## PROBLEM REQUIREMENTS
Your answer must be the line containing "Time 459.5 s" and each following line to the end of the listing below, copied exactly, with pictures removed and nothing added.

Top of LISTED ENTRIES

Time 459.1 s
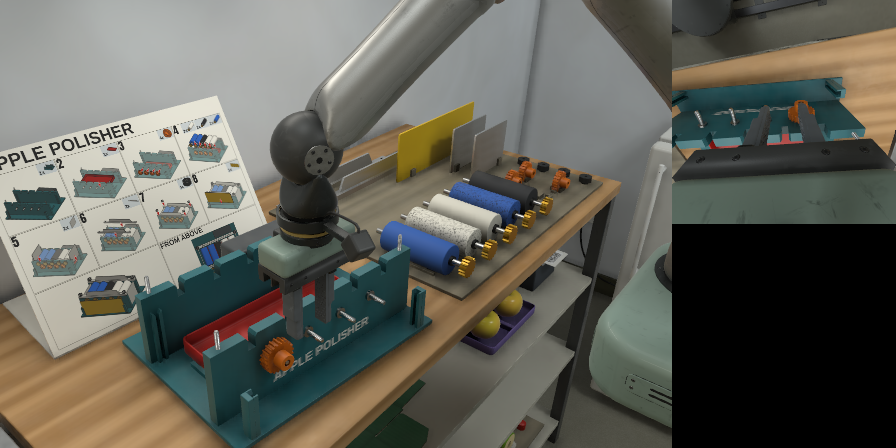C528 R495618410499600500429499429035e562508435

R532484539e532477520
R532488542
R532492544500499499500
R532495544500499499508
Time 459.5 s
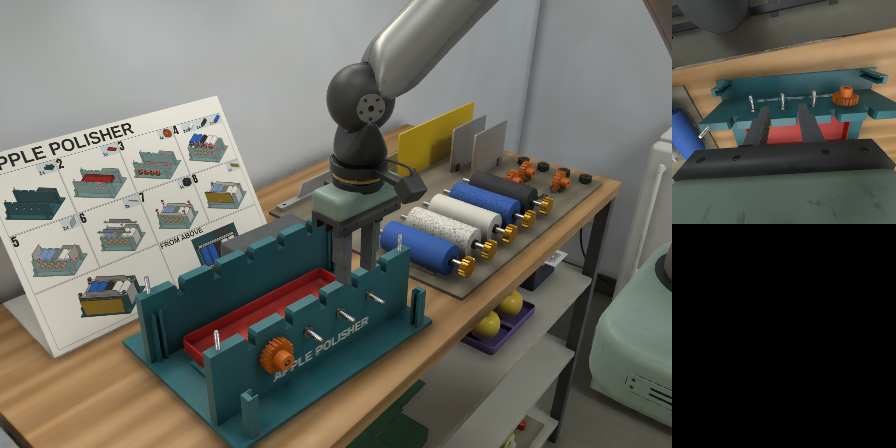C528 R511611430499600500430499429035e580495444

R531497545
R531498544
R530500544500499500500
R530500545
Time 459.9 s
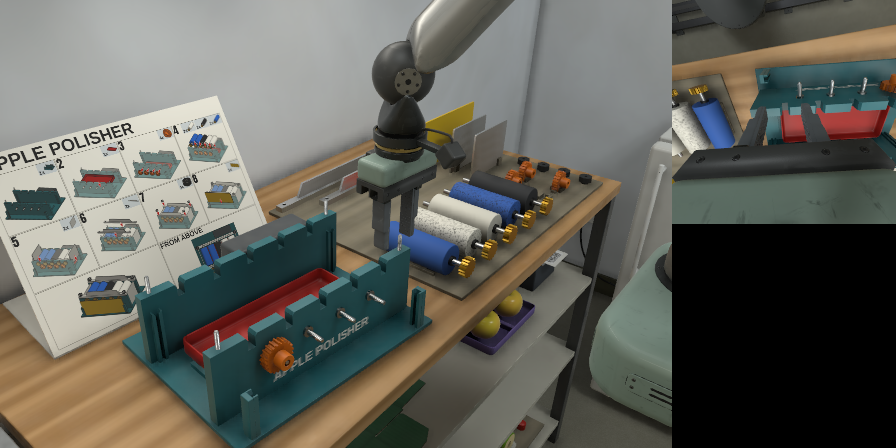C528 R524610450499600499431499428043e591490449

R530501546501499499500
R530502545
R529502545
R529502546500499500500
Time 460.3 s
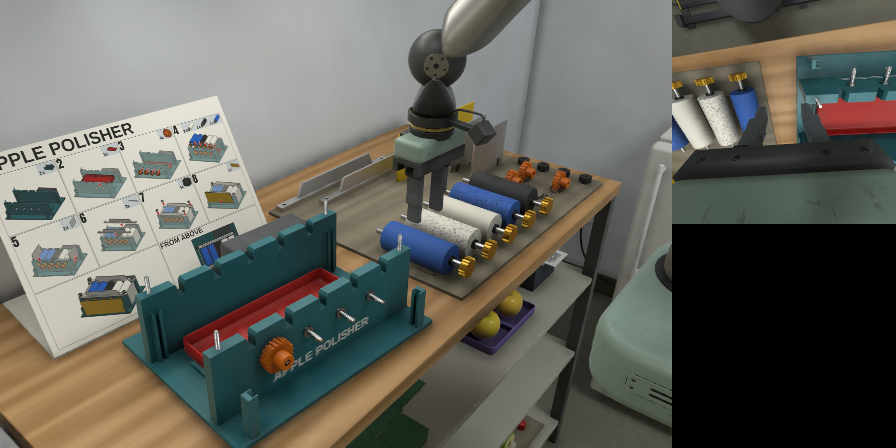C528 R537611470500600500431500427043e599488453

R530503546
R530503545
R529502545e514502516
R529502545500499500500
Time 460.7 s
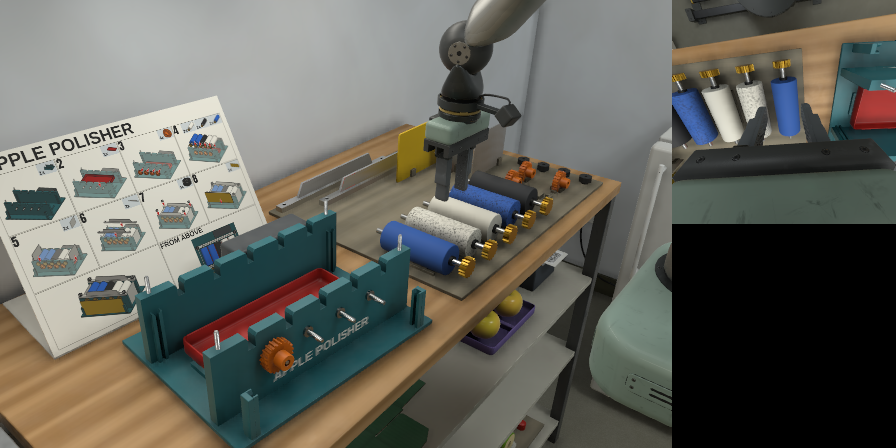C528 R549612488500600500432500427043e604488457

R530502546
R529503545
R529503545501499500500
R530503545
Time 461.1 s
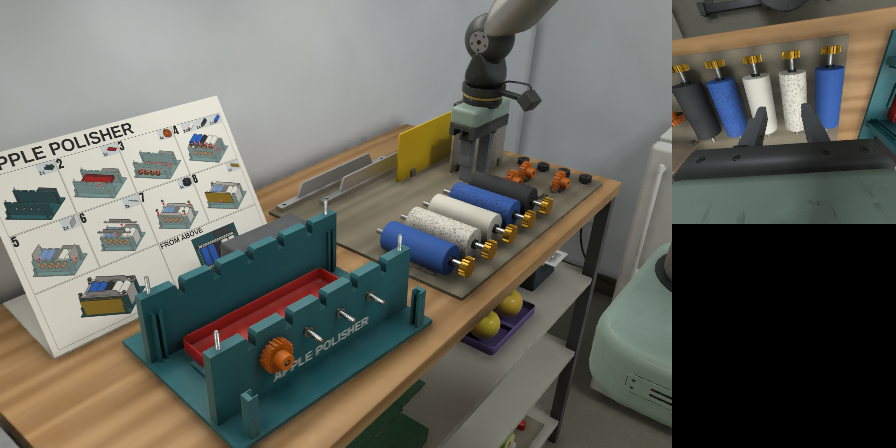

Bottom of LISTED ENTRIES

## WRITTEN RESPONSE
Time 459.5 s
C528 R511611430499600500430499429035e580495444

R531497545
R531498544
R530500544500499500500
R530500545
Time 459.9 s
C528 R524610450499600499431499428043e591490449

R530501546501499499500
R530502545
R529502545
R529502546500499500500
Time 460.3 s
C528 R537611470500600500431500427043e599488453

R530503546
R530503545
R529502545e514502516
R529502545500499500500
Time 460.7 s
C528 R549612488500600500432500427043e604488457

R530502546
R529503545
R529503545501499500500
R530503545
Time 461.1 s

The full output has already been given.